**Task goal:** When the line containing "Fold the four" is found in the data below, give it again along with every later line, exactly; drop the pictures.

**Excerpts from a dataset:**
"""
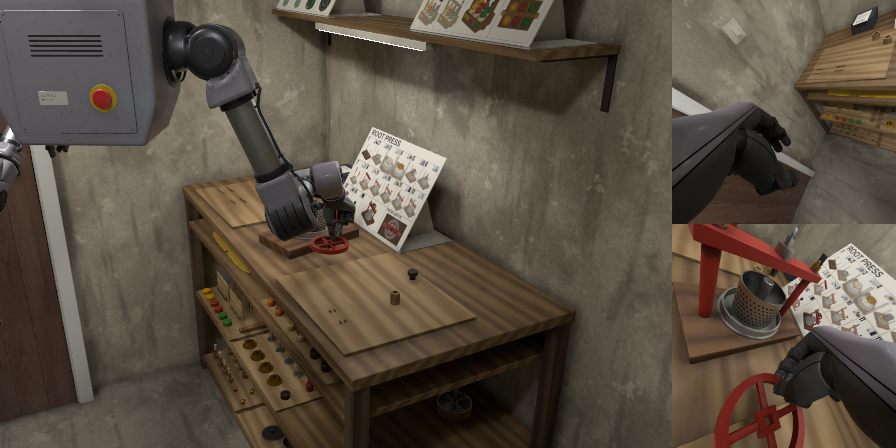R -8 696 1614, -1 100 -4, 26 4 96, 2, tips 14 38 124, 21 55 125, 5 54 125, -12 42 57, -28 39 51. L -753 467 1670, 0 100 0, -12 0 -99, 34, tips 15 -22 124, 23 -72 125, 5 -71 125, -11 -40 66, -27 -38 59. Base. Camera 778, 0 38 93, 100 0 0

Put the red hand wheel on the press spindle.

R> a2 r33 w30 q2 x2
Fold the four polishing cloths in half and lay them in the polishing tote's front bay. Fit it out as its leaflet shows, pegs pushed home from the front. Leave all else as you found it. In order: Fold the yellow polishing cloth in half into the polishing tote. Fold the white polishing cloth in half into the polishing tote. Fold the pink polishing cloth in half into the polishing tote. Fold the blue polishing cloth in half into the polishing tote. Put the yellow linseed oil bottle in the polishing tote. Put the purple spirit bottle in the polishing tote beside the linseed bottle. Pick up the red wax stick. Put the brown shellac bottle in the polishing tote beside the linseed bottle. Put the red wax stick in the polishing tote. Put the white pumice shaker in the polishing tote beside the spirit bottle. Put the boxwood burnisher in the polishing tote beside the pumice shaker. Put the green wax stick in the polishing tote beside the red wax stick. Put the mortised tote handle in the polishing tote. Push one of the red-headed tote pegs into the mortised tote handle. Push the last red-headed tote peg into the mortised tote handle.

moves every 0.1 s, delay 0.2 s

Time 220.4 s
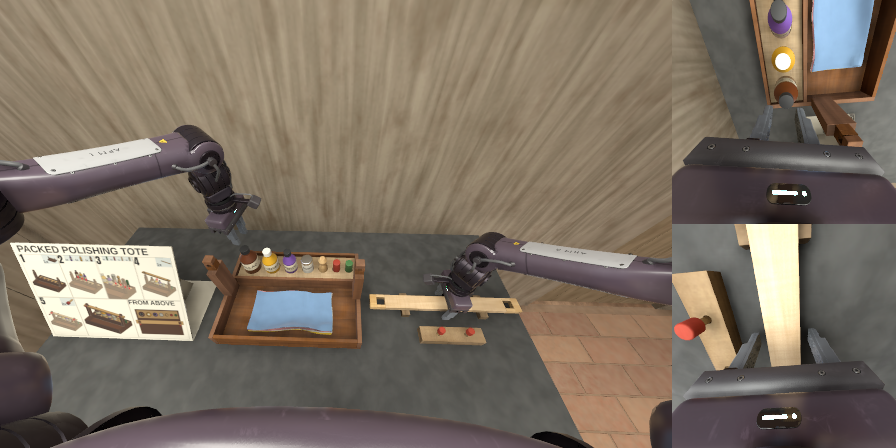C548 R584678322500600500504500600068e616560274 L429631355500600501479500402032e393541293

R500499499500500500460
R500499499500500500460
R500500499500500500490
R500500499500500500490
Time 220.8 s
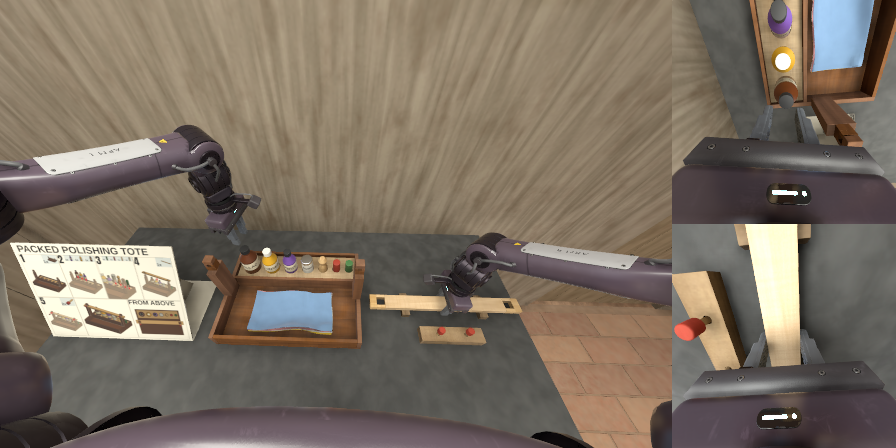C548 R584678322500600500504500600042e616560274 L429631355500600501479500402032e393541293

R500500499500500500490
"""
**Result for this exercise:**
Fold the four polishing cloths in half and lay them in the polishing tote's front bay. Fit it out as its leaflet shows, pegs pushed home from the front. Leave all else as you found it. In order: Fold the yellow polishing cloth in half into the polishing tote. Fold the white polishing cloth in half into the polishing tote. Fold the pink polishing cloth in half into the polishing tote. Fold the blue polishing cloth in half into the polishing tote. Put the yellow linseed oil bottle in the polishing tote. Put the purple spirit bottle in the polishing tote beside the linseed bottle. Pick up the red wax stick. Put the brown shellac bottle in the polishing tote beside the linseed bottle. Put the red wax stick in the polishing tote. Put the white pumice shaker in the polishing tote beside the spirit bottle. Put the boxwood burnisher in the polishing tote beside the pumice shaker. Put the green wax stick in the polishing tote beside the red wax stick. Put the mortised tote handle in the polishing tote. Push one of the red-headed tote pegs into the mortised tote handle. Push the last red-headed tote peg into the mortised tote handle.

moves every 0.1 s, delay 0.2 s

Time 220.4 s
C548 R584678322500600500504500600068e616560274 L429631355500600501479500402032e393541293

R500499499500500500460
R500499499500500500460
R500500499500500500490
R500500499500500500490
Time 220.8 s
C548 R584678322500600500504500600042e616560274 L429631355500600501479500402032e393541293

R500500499500500500490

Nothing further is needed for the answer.